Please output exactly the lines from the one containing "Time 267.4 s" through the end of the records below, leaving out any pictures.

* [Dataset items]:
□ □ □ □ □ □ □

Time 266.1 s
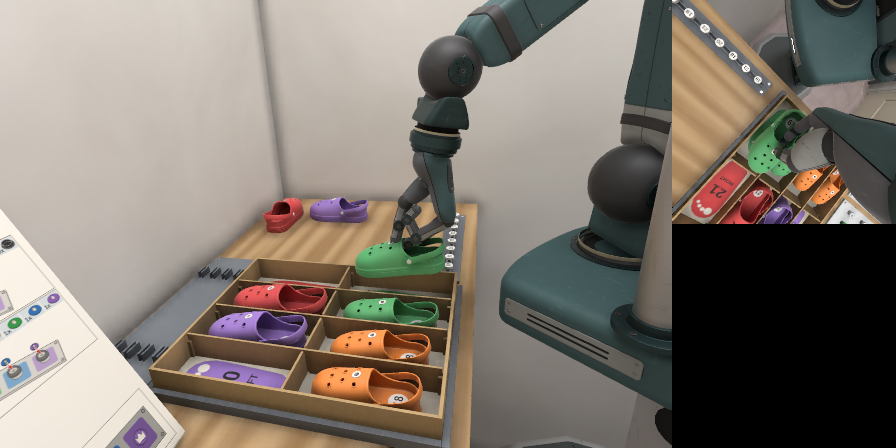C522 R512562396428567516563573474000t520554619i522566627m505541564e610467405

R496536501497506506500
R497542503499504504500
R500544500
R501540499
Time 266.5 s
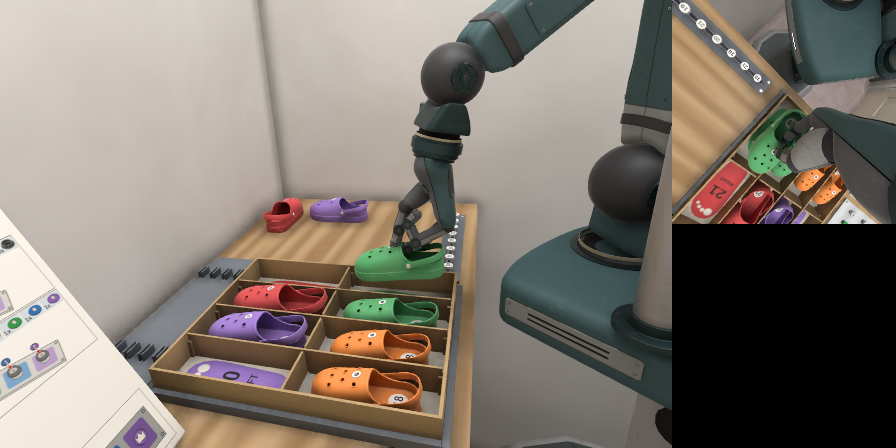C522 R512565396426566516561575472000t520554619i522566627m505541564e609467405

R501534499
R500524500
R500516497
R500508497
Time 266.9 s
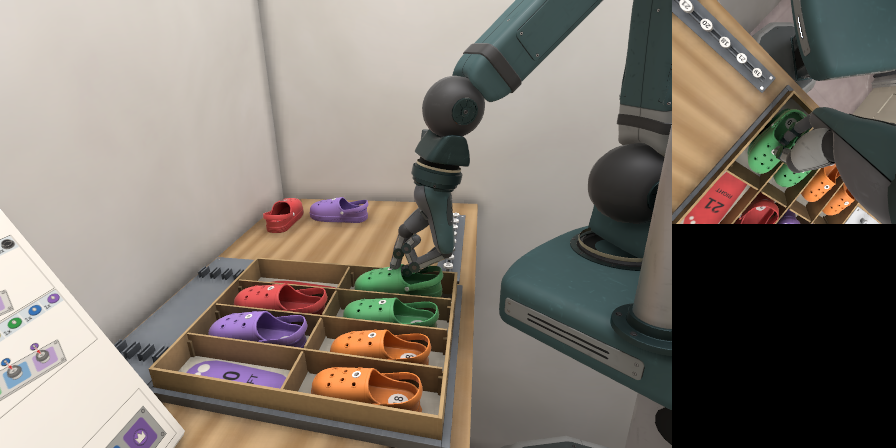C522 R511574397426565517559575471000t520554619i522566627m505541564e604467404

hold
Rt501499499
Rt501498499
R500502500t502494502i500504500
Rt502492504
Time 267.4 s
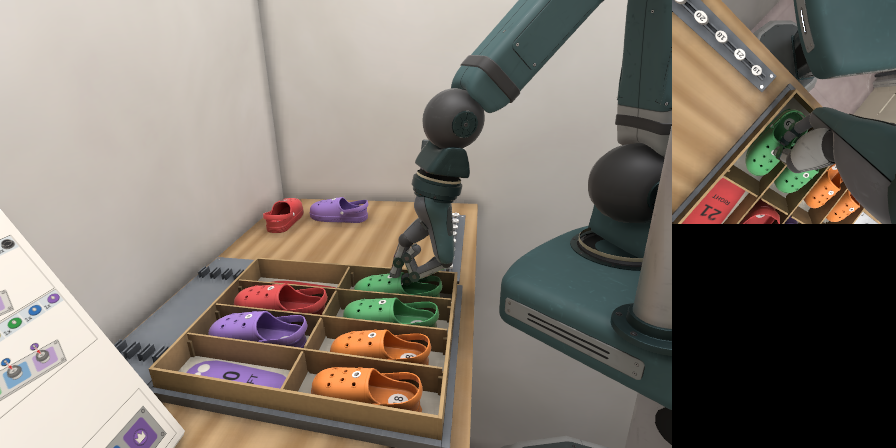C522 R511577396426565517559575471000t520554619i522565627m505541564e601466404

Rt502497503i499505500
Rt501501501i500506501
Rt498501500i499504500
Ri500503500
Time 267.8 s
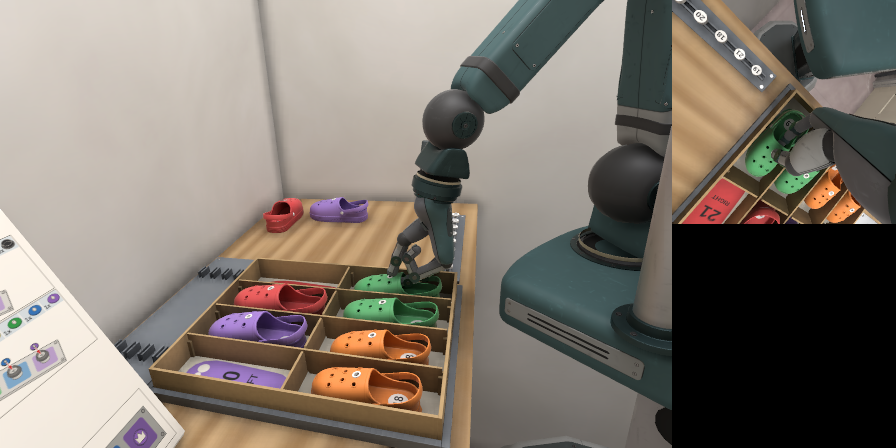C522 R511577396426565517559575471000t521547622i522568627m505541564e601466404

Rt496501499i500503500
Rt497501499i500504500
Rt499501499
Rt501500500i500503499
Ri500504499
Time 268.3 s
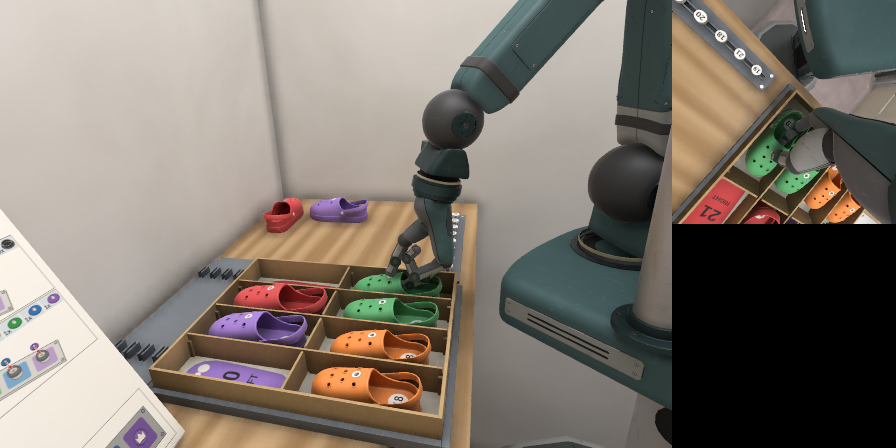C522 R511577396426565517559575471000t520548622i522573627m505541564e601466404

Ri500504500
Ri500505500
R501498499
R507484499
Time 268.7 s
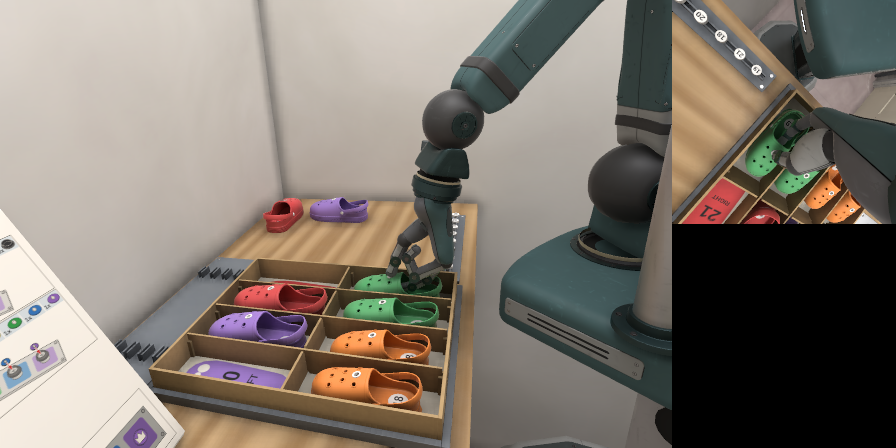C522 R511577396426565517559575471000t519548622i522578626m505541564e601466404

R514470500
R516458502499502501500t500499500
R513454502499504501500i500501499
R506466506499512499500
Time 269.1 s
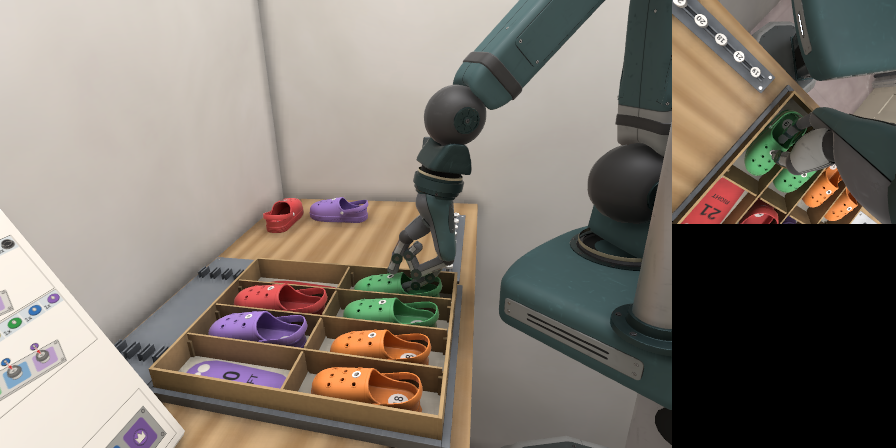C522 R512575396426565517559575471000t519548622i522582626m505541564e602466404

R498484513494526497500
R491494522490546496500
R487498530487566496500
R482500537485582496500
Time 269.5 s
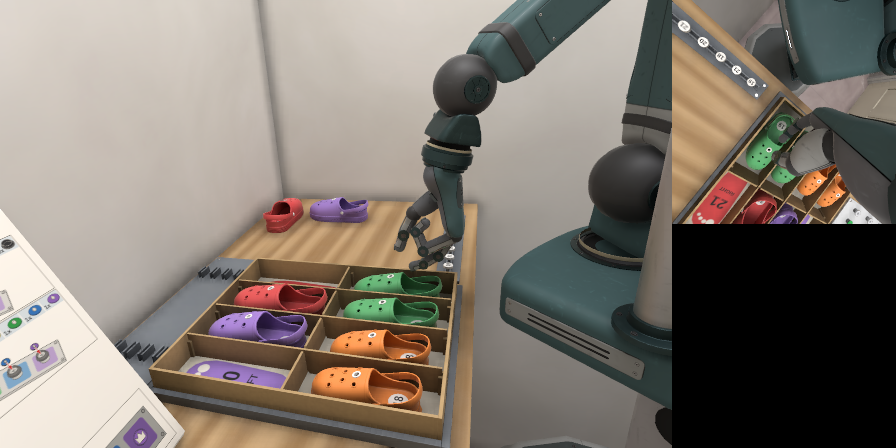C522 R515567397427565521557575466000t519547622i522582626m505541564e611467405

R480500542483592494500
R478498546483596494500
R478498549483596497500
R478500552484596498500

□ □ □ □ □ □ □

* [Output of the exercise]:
Time 267.4 s
C522 R511577396426565517559575471000t520554619i522565627m505541564e601466404

Rt502497503i499505500
Rt501501501i500506501
Rt498501500i499504500
Ri500503500
Time 267.8 s
C522 R511577396426565517559575471000t521547622i522568627m505541564e601466404

Rt496501499i500503500
Rt497501499i500504500
Rt499501499
Rt501500500i500503499
Ri500504499
Time 268.3 s
C522 R511577396426565517559575471000t520548622i522573627m505541564e601466404

Ri500504500
Ri500505500
R501498499
R507484499
Time 268.7 s
C522 R511577396426565517559575471000t519548622i522578626m505541564e601466404

R514470500
R516458502499502501500t500499500
R513454502499504501500i500501499
R506466506499512499500
Time 269.1 s
C522 R512575396426565517559575471000t519548622i522582626m505541564e602466404

R498484513494526497500
R491494522490546496500
R487498530487566496500
R482500537485582496500
Time 269.5 s
C522 R515567397427565521557575466000t519547622i522582626m505541564e611467405

R480500542483592494500
R478498546483596494500
R478498549483596497500
R478500552484596498500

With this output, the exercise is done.